O termo “hedge” é muito utilizado no mercado financeiro, mas operações desse gênero não são fáceis de entender para o público em geral. Mas foi ele que garantiu, segundo o próprio setor, o vigoroso crescimento de 21,6% do agronegócio brasileiro no primeiro trimestre de 2023, comparando ao quarto trimestre de 2022.
A variação é a maior para o setor desde 1996 e praticamente garantiu, sozinha, o desempenho positivo de 1,9% para toda a economia brasileira, segundo dados do Produto Interno Bruto divulgados nesta quinta-feira, 1 de maio, pelo IBGE.
O hedge corresponde, em tradução livre, a proteção. Segundo Francisco Matturro, vice-presidente da Associação Brasileira de Agronegócios (Abag), este instrumento adotado por grandes e médios produtores para se proteger da queda de preços vista neste início de 2023 foi decisivo para o resultado.
“Os produtores costumam travar os preços antes da venda efetiva do produto, e neste primeiro trimestre, por conta desta antecipação, o valor conseguido foi maior que os preços praticados pelo mercado a vista, que estão em baixa”, explica Matturro.
Com a proteção de preços, muitos produtores rurais conseguiram “prolongar”, pelo menos por um período um pouco maior, o cenário positivo vivido nos últimos anos, em que as commodities agrícolas foram comercializadas a preços bastante positivos.
Assim, o resultado do PIB contrasta com a realidade do campo nas últimas semanas.
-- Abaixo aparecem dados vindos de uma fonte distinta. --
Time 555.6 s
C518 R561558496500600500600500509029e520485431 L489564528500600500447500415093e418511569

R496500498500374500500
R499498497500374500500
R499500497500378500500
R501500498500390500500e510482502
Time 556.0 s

Com previsões de supersafras de grãos (soja e milho) tanto no Brasil como nos Estados Unidos e estoques globais elevados, as cotações caíram e geraram apreensão no setor, com adiamento de vendas de safra e de encomendas de insumos e máquinas.
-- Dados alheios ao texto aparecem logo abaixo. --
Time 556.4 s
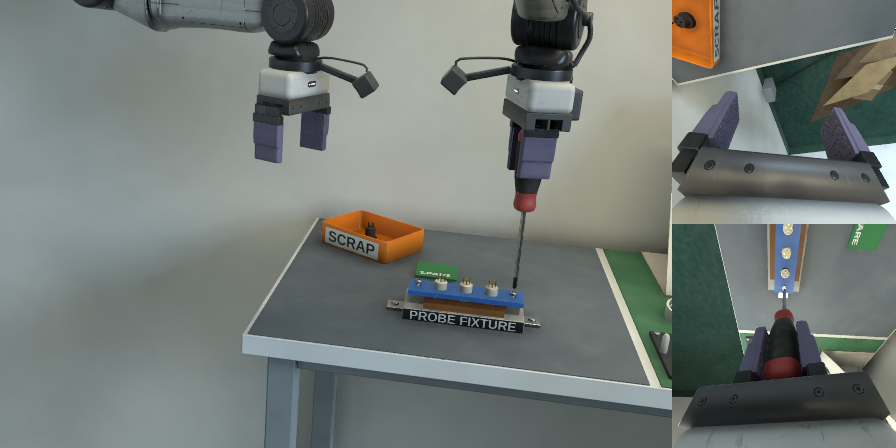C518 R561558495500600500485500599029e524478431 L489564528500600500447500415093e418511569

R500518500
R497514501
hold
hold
Matturro mantém, no entanto, o otimismo. Para o restante do ano, ele acredita que a tendência de bons desempenhos do agronegócio deve continuar.
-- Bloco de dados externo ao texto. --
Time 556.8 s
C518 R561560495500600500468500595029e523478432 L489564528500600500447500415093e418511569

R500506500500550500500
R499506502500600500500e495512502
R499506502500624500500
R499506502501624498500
“Precisamos esperar a colheita da safra nos Estados Unidos, para saber se os preços vão continuar baixos. De qualquer forma, já temos uma diminuição nos preços dos insumos, o que garante uma boa margem nos preços”.
O resultado excepcional levou economistas de bancos e do mercado financeiro a, mais uma vez, ressaltarem a relevância do Agronegócio para o resultado da economia brasileira no começo de 2023.
Felipe Kotinda, economista do Santander, estima que o PIB brasileiro cresceria apenas 0,3% se o agro fosse retirado da conta.
“O setor conseguiu quebrar a sequência de três trimestres seguidos com piora no desempenho. Os fortes volumes nas safras de verão puxaram o resultado”, diz Kotinda.
Para Rodolfo Margato, economista da XP, a soja foi o grande destaque do PIB do Agronegócio. “As projeções da Conab e do IBGE tratam de um crescimento de 25% na safra da soja em grão. Os outros grãos também tiveram uma performance robusta, com crescimento médio de 15% nesta safra”, afirma o economista.
Margato destaca o ganho de produtividade nas propriedades rurais. “O agro no Brasil mostra aumento de produtividade consistente já há duas décadas. Tivemos também condições climáticas favoráveis na maior parte do país, mesmo com a quebra de safra no Sul”.
Em comentário sobre o resultado, o consultor Octaciano Neto, da Suno Investimentos, destaca que o resultado do primeiro trimestre não foi surpresa para quem acompanha de perto o setor.
“Com muito empreendedorismo e desenvolvimento tecnológico de sementes, mudas, herbicidas, fertilizantes, herbicidas, irrigação, produtos, máquinas e equipamentos, o agro se tornou o setor com mais vantagens competitivas do Brasil”, diz Neto.
Além da contribuição para o crescimento, o desempenho do agronegócio ajuda também no controle de preços, como destaca o economista-chefe do Banco Fibra, Marco Maciel.
“É realmente um resultado espetacular para o crescimento econômico e que vai na direção da desinflação de alimentos no domicílio ao longo do ano, principalmente durante o segundo semestre”, afirma Maciel em relatório.
A XP espera que o ritmo de crescimento diminua nos próximos trimestre, por conta do ciclo da soja, principalmente. “Mais de 60% da safra de soja é contabilizada entre janeiro e março. Mas de qualquer forma, em termos anuais, projetamos um crescimento do PIB agro superior a 10%”, diz Margato.